Los triunfos alcanzados por Rusia sobre Austria-Hungría no se debían tanto al país vencedor como al vencido. La putrefacta monarquía de los Habsburgo estaba pidiendo a voces desde hacía largo tiempo un sepulturero, el primero que llegase. No era la primera vez que Rusia triunfaba de los Estados en descomposición, tales como Turquía, Polonia y Persia. El frente suroccidental del ejército ruso, vuelto hacia Austria-Hungría, alcanzó, a diferencias de los otros, grandes victorias. En él se destacaron algunos generales que, si a decir verdad no revelaron en nada grandes aptitudes militares, por lo menos no estaban contagiados hasta el tuétano de ese fatalismo propio de los caudillos vencidos invariablemente. De este medio habrían de salir, andando el tiempo, algunos de los «héroes» blancos de las guerras civiles.
Todo el mundo buscaba en quién descargar sus culpas. No había judío a quien no se acusara de espionaje. Todo el que llevaba un apellido alemán veía su casa saqueada. El Estado Mayor del gran duque Nikolái Nikolaievich mandó fusilar como espía alemán al coronel de gendarmes Miasoiedov, sin prueba alguna fehaciente de lo que fuese. Sujomlinov, ministro de la Guerra, hombre vacuo y poco escrupuloso, fue detenido y acusado, acaso no sin motivos, de traición. El ministro de Negocios Extranjeros de la Gran Bretaña, Grey, dijo al presidente de la delegación parlamentaria rusa, comentando el hecho: «Vuestro gobierno da pruebas de una gran audacia al atreverse a procesar por traidor en plena guerra al ministro del ramo». Los estados mayores y la Duma acusaban de germanofilia a la Corte. Y tanto unos como otros sentían envidia y odio contra los aliados. El alto mando francés economizaba sus tropas, echando mano de soldados rusos. Inglaterra se desplazaba lentamente. En los salones de Petrogrado y en los estados mayores del frente se decían bromeando: «Inglaterra ha jurado que guerrearía hasta dar la última gota de sangre... del soldado ruso». Estas bromas acabaron por llegar a oídos de los soldados del frente. «¡Todo para la guerra!», exclamaban los ministros, los diputados, los generales y los periodistas. «Sí —gruñían los soldados en las trincheras, empezando a abrir los ojos —; todos están dispuestos a combatir hasta la última gota... de mi sangre».

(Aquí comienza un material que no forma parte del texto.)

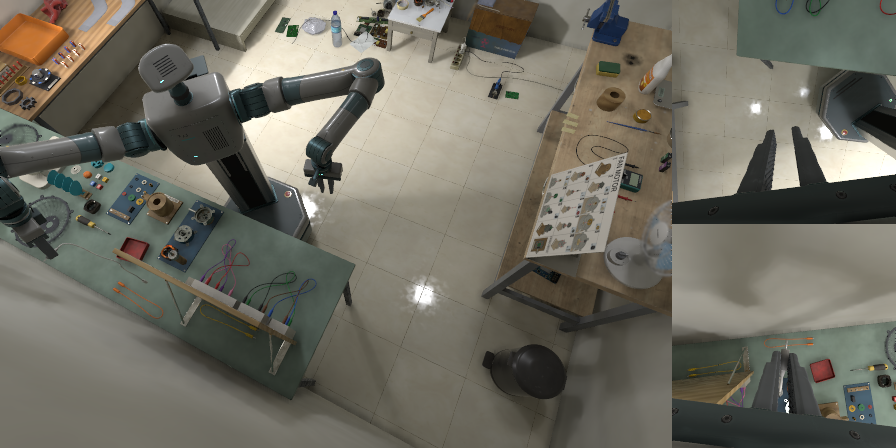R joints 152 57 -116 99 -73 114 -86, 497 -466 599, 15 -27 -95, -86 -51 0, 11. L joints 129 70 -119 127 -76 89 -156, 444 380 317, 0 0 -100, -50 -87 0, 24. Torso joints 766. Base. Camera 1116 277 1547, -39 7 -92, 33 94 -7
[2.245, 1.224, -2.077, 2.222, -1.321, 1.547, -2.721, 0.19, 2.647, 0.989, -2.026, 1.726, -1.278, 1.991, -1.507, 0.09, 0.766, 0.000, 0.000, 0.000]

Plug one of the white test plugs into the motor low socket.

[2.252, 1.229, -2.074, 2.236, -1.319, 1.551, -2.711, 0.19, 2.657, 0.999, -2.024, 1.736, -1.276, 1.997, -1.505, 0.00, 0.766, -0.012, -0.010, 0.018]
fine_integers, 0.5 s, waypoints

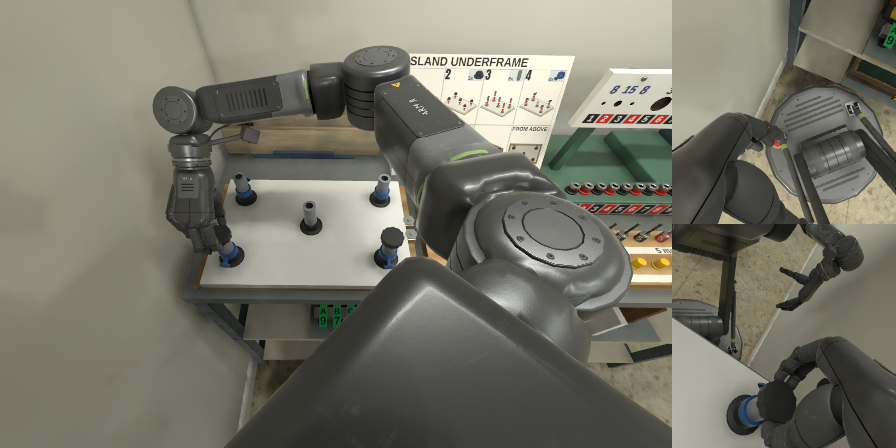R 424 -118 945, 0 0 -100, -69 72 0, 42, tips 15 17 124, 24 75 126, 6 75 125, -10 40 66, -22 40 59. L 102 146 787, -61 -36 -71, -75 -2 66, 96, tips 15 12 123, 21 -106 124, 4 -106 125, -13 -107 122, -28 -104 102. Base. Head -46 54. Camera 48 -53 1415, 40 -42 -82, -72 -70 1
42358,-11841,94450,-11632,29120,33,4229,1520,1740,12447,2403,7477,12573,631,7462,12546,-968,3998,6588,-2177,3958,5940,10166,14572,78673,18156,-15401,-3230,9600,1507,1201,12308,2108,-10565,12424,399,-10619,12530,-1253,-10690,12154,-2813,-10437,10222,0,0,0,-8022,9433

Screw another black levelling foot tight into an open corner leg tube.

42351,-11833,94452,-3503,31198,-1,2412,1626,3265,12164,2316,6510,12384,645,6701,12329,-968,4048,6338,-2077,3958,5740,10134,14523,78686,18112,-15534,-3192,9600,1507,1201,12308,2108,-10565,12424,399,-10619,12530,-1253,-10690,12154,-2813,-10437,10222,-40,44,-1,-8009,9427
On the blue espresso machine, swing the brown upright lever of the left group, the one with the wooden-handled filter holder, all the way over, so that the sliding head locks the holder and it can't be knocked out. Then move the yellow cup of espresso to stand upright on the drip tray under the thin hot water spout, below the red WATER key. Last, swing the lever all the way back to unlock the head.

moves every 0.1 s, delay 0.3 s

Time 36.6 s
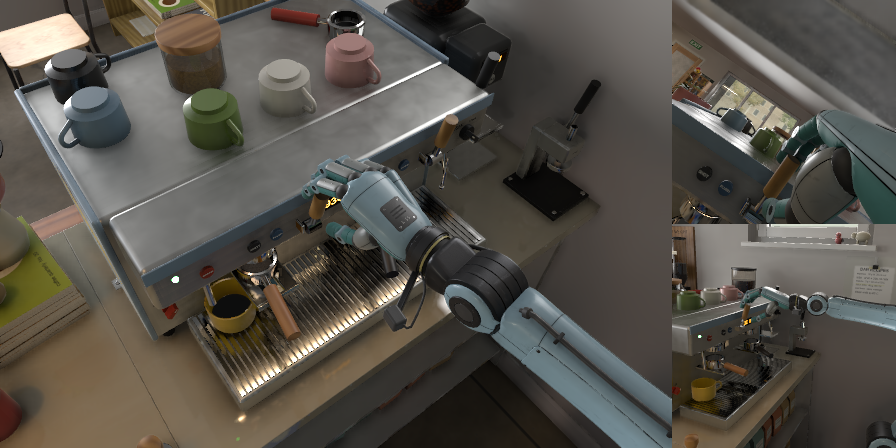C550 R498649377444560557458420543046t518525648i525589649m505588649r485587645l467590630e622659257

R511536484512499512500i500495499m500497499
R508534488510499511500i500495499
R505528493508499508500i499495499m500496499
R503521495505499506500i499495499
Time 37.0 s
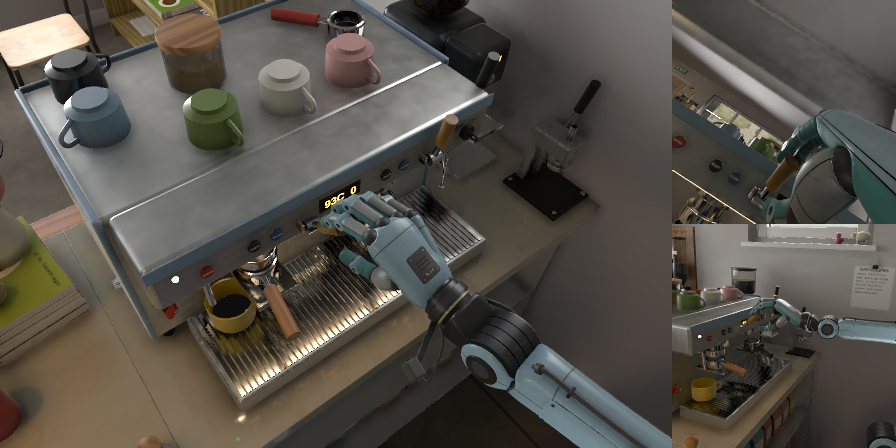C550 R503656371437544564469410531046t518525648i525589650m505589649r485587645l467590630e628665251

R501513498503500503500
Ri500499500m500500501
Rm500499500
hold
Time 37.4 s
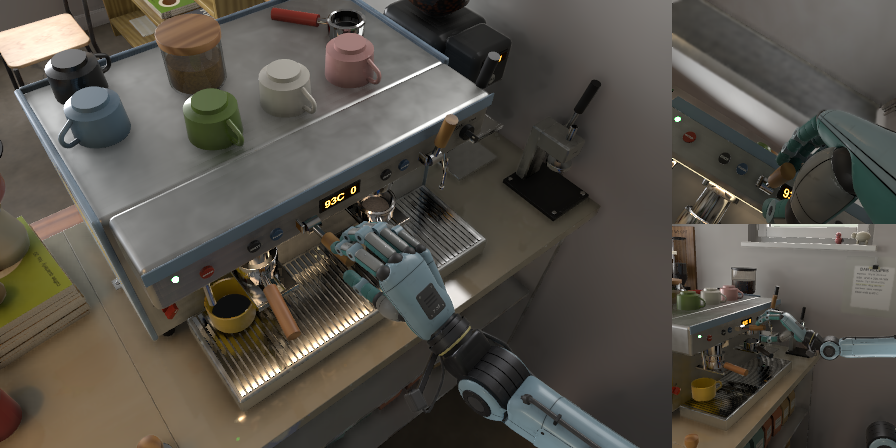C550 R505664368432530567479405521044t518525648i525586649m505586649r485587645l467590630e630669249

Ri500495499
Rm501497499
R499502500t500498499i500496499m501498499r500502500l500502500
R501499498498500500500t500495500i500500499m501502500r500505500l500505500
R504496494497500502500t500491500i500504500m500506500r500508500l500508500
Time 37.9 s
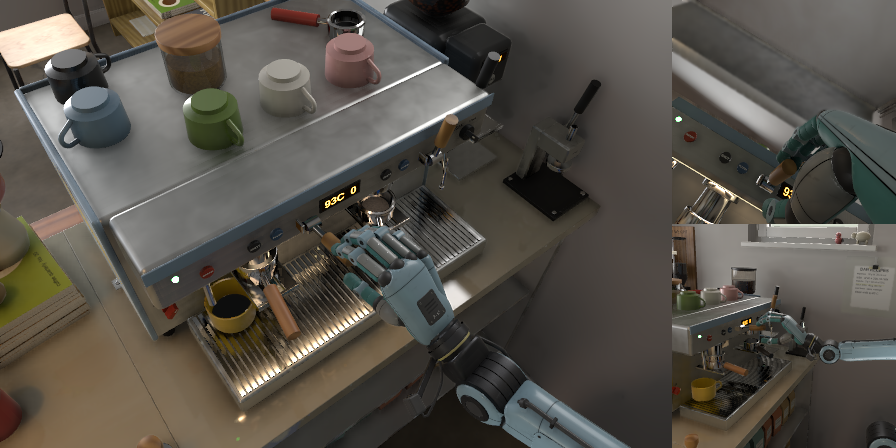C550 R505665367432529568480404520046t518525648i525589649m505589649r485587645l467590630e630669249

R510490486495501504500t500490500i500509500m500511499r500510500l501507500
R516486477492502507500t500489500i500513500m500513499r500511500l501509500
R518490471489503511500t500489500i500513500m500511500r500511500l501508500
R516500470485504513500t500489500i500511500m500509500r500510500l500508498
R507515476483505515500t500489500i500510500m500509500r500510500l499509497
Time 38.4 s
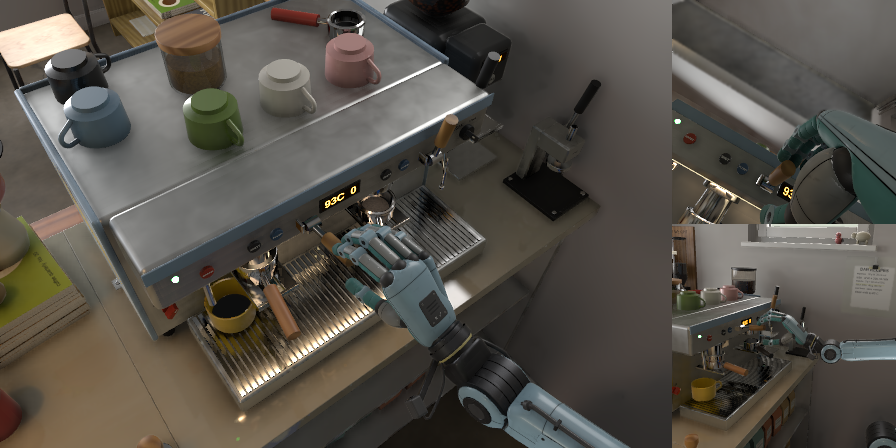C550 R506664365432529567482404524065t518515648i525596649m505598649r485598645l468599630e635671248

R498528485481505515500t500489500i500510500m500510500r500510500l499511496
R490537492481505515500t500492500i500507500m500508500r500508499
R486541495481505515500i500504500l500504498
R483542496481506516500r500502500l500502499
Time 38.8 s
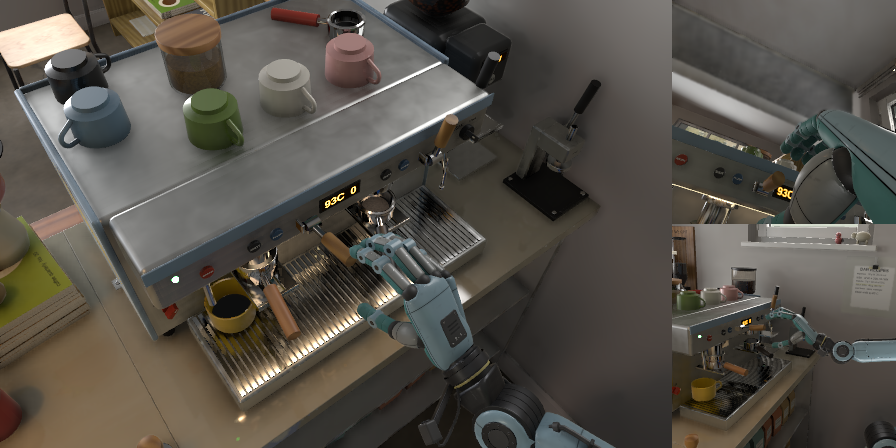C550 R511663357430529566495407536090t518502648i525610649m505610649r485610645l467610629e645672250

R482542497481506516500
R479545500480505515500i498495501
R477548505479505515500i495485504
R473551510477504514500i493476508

El ejército ruso experimentó en la guerra un número de muertos superior al de ninguna de las demás naciones que tomaron parte en la matanza; sus víctimas ascendieron a dos millones y medio de muertos, o sea el 40% de las pérdidas sufridas por todos los ejércitos aliados juntos. En los primeros meses, los soldados caían bajo los obuses sin reflexionar o reflexionando poco. Pero cada día que pasaba iba dejando en ellos un nuevo poso de experiencia, esa experiencia amarga de los «soldados rasos», que no tienen quién les sepa conducir. Los soldados tocaban las consecuencias de aquel caos de marchas sin rumbo ni objetivo que ordenaban sus generales en sus zapatos rotos y en un estómago vacío. Y de aquella papilla sangrienta de hombres y cosas se alzó una palabra que fue tomando cuerpo y extendiéndose por todas partes: la palabra locura. El rudo lenguaje de los soldados empleaba, naturalmente, otra un poco más fuerte.